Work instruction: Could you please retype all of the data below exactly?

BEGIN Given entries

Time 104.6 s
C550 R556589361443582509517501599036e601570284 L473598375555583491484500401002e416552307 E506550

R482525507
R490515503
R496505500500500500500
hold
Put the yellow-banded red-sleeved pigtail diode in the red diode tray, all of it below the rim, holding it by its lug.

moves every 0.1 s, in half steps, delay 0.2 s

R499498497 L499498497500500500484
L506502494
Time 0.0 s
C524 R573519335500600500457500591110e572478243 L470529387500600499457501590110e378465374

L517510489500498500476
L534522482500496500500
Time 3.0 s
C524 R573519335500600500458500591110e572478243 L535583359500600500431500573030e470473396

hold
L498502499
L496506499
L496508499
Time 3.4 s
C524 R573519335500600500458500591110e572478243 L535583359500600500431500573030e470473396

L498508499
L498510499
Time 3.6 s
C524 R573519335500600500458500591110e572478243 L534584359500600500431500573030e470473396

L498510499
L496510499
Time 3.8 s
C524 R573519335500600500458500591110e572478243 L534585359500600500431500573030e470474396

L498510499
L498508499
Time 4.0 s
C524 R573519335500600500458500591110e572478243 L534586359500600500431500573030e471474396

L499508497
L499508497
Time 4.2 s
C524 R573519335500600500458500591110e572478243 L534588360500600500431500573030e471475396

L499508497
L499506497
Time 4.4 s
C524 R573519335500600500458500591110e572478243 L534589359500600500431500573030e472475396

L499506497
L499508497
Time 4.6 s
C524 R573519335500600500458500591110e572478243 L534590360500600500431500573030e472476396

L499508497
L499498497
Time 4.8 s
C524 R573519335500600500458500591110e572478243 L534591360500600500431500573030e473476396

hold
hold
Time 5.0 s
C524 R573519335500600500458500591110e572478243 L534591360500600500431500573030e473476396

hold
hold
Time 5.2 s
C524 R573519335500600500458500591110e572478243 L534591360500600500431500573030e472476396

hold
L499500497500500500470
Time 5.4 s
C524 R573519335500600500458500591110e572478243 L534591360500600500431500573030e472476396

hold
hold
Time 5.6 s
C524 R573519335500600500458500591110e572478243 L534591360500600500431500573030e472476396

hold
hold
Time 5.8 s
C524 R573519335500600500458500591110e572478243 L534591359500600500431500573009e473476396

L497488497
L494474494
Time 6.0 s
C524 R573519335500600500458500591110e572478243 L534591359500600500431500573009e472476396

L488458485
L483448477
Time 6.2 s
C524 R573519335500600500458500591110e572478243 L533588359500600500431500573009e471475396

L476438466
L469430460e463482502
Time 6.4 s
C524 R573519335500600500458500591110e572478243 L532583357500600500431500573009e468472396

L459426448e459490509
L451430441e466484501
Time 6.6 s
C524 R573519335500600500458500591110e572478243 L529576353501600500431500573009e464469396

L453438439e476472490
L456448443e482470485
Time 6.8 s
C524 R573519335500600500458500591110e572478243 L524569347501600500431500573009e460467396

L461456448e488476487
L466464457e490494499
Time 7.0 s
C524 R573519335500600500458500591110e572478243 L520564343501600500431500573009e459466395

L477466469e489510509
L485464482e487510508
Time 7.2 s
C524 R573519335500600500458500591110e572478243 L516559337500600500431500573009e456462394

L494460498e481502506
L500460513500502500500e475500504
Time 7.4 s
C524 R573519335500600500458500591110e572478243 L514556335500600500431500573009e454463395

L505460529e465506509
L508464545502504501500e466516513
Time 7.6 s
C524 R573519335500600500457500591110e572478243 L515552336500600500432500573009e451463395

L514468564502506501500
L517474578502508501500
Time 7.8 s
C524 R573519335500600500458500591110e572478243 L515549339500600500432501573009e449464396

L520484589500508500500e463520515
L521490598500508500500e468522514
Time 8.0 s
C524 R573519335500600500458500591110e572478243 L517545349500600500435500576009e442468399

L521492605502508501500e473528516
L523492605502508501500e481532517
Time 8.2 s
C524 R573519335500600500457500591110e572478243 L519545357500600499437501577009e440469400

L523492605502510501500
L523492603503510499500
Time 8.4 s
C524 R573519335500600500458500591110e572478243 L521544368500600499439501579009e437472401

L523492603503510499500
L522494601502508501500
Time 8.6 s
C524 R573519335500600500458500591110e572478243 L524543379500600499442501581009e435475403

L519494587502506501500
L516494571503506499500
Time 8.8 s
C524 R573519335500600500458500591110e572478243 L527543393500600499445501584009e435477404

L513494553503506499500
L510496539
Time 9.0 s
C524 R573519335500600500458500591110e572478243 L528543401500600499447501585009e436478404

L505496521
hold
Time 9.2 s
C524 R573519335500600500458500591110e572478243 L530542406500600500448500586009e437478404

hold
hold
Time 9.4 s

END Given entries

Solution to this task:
Time 104.6 s
C550 R556589361443582509517501599036e601570284 L473598375555583491484500401002e416552307 E506550

R482525507
R490515503
R496505500500500500500
hold
Put the yellow-banded red-sleeved pigtail diode in the red diode tray, all of it below the rim, holding it by its lug.

moves every 0.1 s, in half steps, delay 0.2 s

R499498497 L499498497500500500484
L506502494
Time 0.0 s
C524 R573519335500600500457500591110e572478243 L470529387500600499457501590110e378465374

L517510489500498500476
L534522482500496500500
Time 3.0 s
C524 R573519335500600500458500591110e572478243 L535583359500600500431500573030e470473396

hold
L498502499
L496506499
L496508499
Time 3.4 s
C524 R573519335500600500458500591110e572478243 L535583359500600500431500573030e470473396

L498508499
L498510499
Time 3.6 s
C524 R573519335500600500458500591110e572478243 L534584359500600500431500573030e470473396

L498510499
L496510499
Time 3.8 s
C524 R573519335500600500458500591110e572478243 L534585359500600500431500573030e470474396

L498510499
L498508499
Time 4.0 s
C524 R573519335500600500458500591110e572478243 L534586359500600500431500573030e471474396

L499508497
L499508497
Time 4.2 s
C524 R573519335500600500458500591110e572478243 L534588360500600500431500573030e471475396

L499508497
L499506497
Time 4.4 s
C524 R573519335500600500458500591110e572478243 L534589359500600500431500573030e472475396

L499506497
L499508497
Time 4.6 s
C524 R573519335500600500458500591110e572478243 L534590360500600500431500573030e472476396

L499508497
L499498497
Time 4.8 s
C524 R573519335500600500458500591110e572478243 L534591360500600500431500573030e473476396

hold
hold
Time 5.0 s
C524 R573519335500600500458500591110e572478243 L534591360500600500431500573030e473476396

hold
hold
Time 5.2 s
C524 R573519335500600500458500591110e572478243 L534591360500600500431500573030e472476396

hold
L499500497500500500470
Time 5.4 s
C524 R573519335500600500458500591110e572478243 L534591360500600500431500573030e472476396

hold
hold
Time 5.6 s
C524 R573519335500600500458500591110e572478243 L534591360500600500431500573030e472476396

hold
hold
Time 5.8 s
C524 R573519335500600500458500591110e572478243 L534591359500600500431500573009e473476396

L497488497
L494474494
Time 6.0 s
C524 R573519335500600500458500591110e572478243 L534591359500600500431500573009e472476396

L488458485
L483448477
Time 6.2 s
C524 R573519335500600500458500591110e572478243 L533588359500600500431500573009e471475396

L476438466
L469430460e463482502
Time 6.4 s
C524 R573519335500600500458500591110e572478243 L532583357500600500431500573009e468472396

L459426448e459490509
L451430441e466484501
Time 6.6 s
C524 R573519335500600500458500591110e572478243 L529576353501600500431500573009e464469396

L453438439e476472490
L456448443e482470485
Time 6.8 s
C524 R573519335500600500458500591110e572478243 L524569347501600500431500573009e460467396

L461456448e488476487
L466464457e490494499
Time 7.0 s
C524 R573519335500600500458500591110e572478243 L520564343501600500431500573009e459466395

L477466469e489510509
L485464482e487510508
Time 7.2 s
C524 R573519335500600500458500591110e572478243 L516559337500600500431500573009e456462394

L494460498e481502506
L500460513500502500500e475500504
Time 7.4 s
C524 R573519335500600500458500591110e572478243 L514556335500600500431500573009e454463395

L505460529e465506509
L508464545502504501500e466516513
Time 7.6 s
C524 R573519335500600500457500591110e572478243 L515552336500600500432500573009e451463395

L514468564502506501500
L517474578502508501500
Time 7.8 s
C524 R573519335500600500458500591110e572478243 L515549339500600500432501573009e449464396

L520484589500508500500e463520515
L521490598500508500500e468522514
Time 8.0 s
C524 R573519335500600500458500591110e572478243 L517545349500600500435500576009e442468399

L521492605502508501500e473528516
L523492605502508501500e481532517
Time 8.2 s
C524 R573519335500600500457500591110e572478243 L519545357500600499437501577009e440469400

L523492605502510501500
L523492603503510499500
Time 8.4 s
C524 R573519335500600500458500591110e572478243 L521544368500600499439501579009e437472401

L523492603503510499500
L522494601502508501500
Time 8.6 s
C524 R573519335500600500458500591110e572478243 L524543379500600499442501581009e435475403

L519494587502506501500
L516494571503506499500
Time 8.8 s
C524 R573519335500600500458500591110e572478243 L527543393500600499445501584009e435477404

L513494553503506499500
L510496539
Time 9.0 s
C524 R573519335500600500458500591110e572478243 L528543401500600499447501585009e436478404

L505496521
hold
Time 9.2 s
C524 R573519335500600500458500591110e572478243 L530542406500600500448500586009e437478404

hold
hold
Time 9.4 s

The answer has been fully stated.